Is Outsourcing the Solution to Low Endotoxin Recovery (LER)?

February 05, 2021

bottles on assembly line

This white paper reviews the causes contributing to low endotoxin recovery (LER), the impact it creates, as well as solutions which can rectify the issues it results in. We also discuss the advantages and disadvantages of developing your de-masking protocols in-house, and how you can use the ENDO-RS® de-masking tool kit to make the process easier from beginning to end.
Following this, we outline the pros and cons of outsourcing your de-masking project, what you should look for in a third-party company, and why you can and should trust bioMérieux with your de-masking protocol development.



Without a shadow of a doubt, drugs are evolving. Consider, for example, how small molecules once dominated the pharmaceutical industry, yet today, there are increasing numbers of biologics such as antibodies and proteins on the market. Indeed, to date, there are over 400 recombinant therapies approved by the FDA, demonstrating how biologics provide advantages including increased efficacy and specificity, while reducing toxicity and the risk of adverse side-effects1,2.

Unfortunately, the processes used to produce stable biologic formulations often present a specific problem, namely that of endotoxin detection. Endotoxins are lipopolysaccharide molecules (LPS) from gram-negative bacterial cell walls that can cause severe immune responses in patients, resulting in sepsis, and even death3.

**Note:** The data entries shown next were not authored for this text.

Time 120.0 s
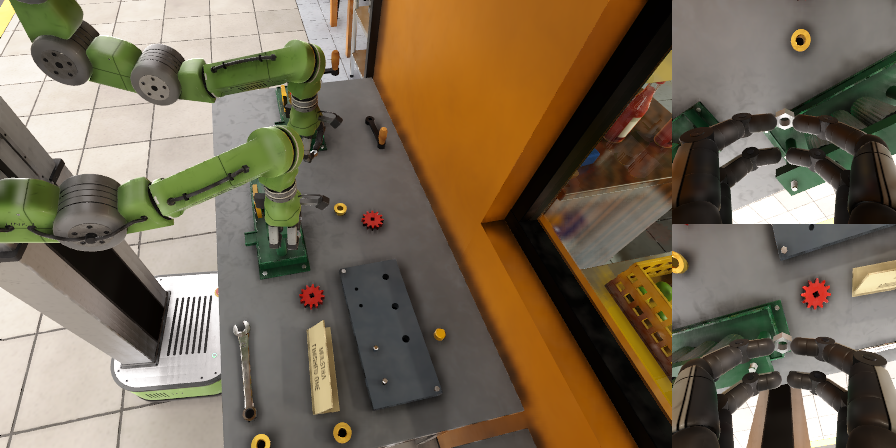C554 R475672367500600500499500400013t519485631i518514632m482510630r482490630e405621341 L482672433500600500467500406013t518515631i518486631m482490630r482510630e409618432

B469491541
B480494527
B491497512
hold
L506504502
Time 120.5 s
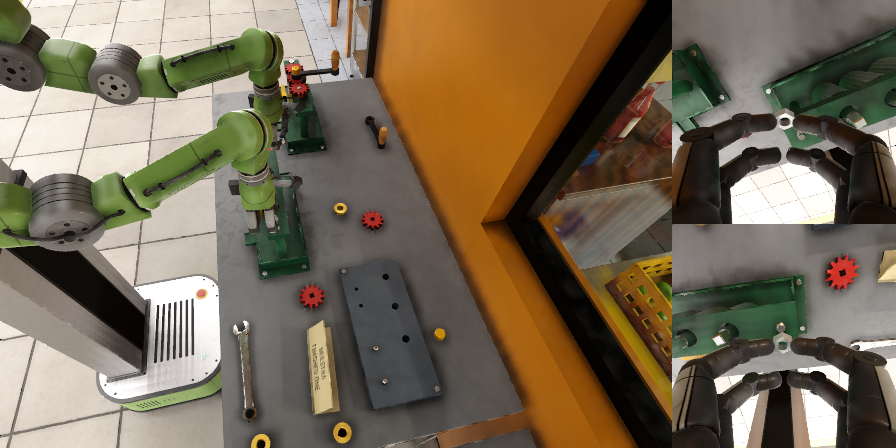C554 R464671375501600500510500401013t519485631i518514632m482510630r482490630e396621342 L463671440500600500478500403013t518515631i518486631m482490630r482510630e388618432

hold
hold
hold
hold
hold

Endotoxin detection is an integral part of the drug quality control process, and all sterile pharmaceutical and medical device products that come in contact with a patient’s blood, or with cerebral or ocular fluids must be tested for endotoxins before their release. However, in some cases, the presence of masked endotoxins can render widely used endotoxin testing methods unreliable - a phenomenon known as ‘low endotoxin recovery’ (LER)3.

We spoke to our expert, Dr. Christian Faderl, to find out more about masked endotoxins and how pharmaceutical manufacturers can effectively tackle the problem of LER.

“LER is a big safety risk for patients, says Dr. Faderl: If a product has a LER issue, the endotoxin is hidden, so you can’t detect contamination during quality control. But masked endotoxins can still trigger an immune response."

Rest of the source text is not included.